What’s Helped To Make Travel with Anxiety Doable
It’s tempting I think to see everything about anxiety as a negative when really anxiety in the right amount is actually a good thing. Anxiety can help to motivate us and decide what matters to us. I have come to realise that there are some benefits and some things I need to have in place to travel successfully ‘with’ GAD.
Having support: whether you travel solo or with another person, having support of people who genuinely care about you is important. For me it’s primarily my husband. He’s the one telling me I can do, is patient and tolerates my GAD’s demands and understands on the occasional bad day I need to take time out from the usual travel activities like sightseeing and just chill.

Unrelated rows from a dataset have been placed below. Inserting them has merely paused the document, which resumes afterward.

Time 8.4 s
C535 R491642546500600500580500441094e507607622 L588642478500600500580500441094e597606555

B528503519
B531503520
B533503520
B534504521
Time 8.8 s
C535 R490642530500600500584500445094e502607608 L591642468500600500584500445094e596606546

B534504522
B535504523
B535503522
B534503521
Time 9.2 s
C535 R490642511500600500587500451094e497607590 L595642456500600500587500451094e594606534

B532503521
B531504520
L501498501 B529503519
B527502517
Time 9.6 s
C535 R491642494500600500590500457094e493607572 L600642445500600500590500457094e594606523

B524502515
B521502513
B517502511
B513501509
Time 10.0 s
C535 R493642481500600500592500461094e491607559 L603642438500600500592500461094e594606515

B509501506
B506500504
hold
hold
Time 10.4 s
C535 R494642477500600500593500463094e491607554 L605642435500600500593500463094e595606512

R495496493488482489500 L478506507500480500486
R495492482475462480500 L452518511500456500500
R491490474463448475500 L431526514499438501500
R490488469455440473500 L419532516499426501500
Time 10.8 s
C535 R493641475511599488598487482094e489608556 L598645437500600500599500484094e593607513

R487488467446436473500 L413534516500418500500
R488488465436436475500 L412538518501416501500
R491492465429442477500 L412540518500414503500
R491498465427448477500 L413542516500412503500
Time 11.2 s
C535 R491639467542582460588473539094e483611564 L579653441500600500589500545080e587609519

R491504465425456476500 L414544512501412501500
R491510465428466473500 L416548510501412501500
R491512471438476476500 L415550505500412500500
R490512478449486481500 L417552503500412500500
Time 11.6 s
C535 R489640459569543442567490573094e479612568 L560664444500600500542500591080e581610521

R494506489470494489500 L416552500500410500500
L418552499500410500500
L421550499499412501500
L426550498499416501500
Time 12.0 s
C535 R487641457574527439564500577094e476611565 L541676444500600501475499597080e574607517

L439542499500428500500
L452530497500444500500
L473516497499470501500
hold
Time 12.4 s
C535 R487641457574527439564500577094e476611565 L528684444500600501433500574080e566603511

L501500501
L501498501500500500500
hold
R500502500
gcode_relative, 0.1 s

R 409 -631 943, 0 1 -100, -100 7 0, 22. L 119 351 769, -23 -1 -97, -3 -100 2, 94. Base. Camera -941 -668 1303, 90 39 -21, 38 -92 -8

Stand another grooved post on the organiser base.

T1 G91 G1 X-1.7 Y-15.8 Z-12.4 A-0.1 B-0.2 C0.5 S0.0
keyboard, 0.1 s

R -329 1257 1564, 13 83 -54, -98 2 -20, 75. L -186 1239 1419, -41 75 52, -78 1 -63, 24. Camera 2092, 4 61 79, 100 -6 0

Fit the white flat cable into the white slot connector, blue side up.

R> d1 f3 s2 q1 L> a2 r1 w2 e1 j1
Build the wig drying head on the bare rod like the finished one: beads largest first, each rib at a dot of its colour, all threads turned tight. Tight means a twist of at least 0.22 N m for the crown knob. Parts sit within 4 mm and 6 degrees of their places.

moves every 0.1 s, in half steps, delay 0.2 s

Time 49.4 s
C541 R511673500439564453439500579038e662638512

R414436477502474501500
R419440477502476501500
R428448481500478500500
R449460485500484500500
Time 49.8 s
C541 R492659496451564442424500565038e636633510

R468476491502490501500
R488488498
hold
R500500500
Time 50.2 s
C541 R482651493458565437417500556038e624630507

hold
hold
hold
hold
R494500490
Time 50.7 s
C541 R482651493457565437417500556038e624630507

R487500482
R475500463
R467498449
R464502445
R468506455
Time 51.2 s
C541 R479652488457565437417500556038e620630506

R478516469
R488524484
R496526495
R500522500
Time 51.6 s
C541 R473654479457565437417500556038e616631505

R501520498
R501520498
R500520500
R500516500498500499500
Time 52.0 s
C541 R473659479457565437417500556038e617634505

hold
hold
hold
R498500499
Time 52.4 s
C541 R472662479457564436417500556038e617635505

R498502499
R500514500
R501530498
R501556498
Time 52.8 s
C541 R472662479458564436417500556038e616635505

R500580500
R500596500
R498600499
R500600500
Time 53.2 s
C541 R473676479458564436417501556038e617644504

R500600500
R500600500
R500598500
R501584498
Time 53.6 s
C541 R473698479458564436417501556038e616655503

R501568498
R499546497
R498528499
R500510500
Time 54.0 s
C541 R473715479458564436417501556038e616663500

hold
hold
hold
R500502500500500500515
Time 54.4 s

Using my GAD positively: there are definitely many things I have to challenge my GAD on and say no to every day or I’d end up curled up doing nothing. There are also times or ways I can use my GAD that is positive and one such example is its need to know what is happening where and when. Or another way of putting it is excellent at encouraging my planning skills and I go accept this because planning is useful when travelling.
To end, for me travelling with generalised anxiety disorder has its challenges every day. Some days it takes a hold and it takes a lot of effort to manage but luckily these days are far apart. For the most part travel has been very good for managing and keeping my anxiety in check.
If you too live with anxiety and or depression and are considering travel either ongoing or as a holiday then I strongly urge you to do so. Travel with generalised anxiety disorder or any mental health condition is possible if you set up your supports and know your coping strategies. Even if you’re scared do it anyway. The benefits are so worth it.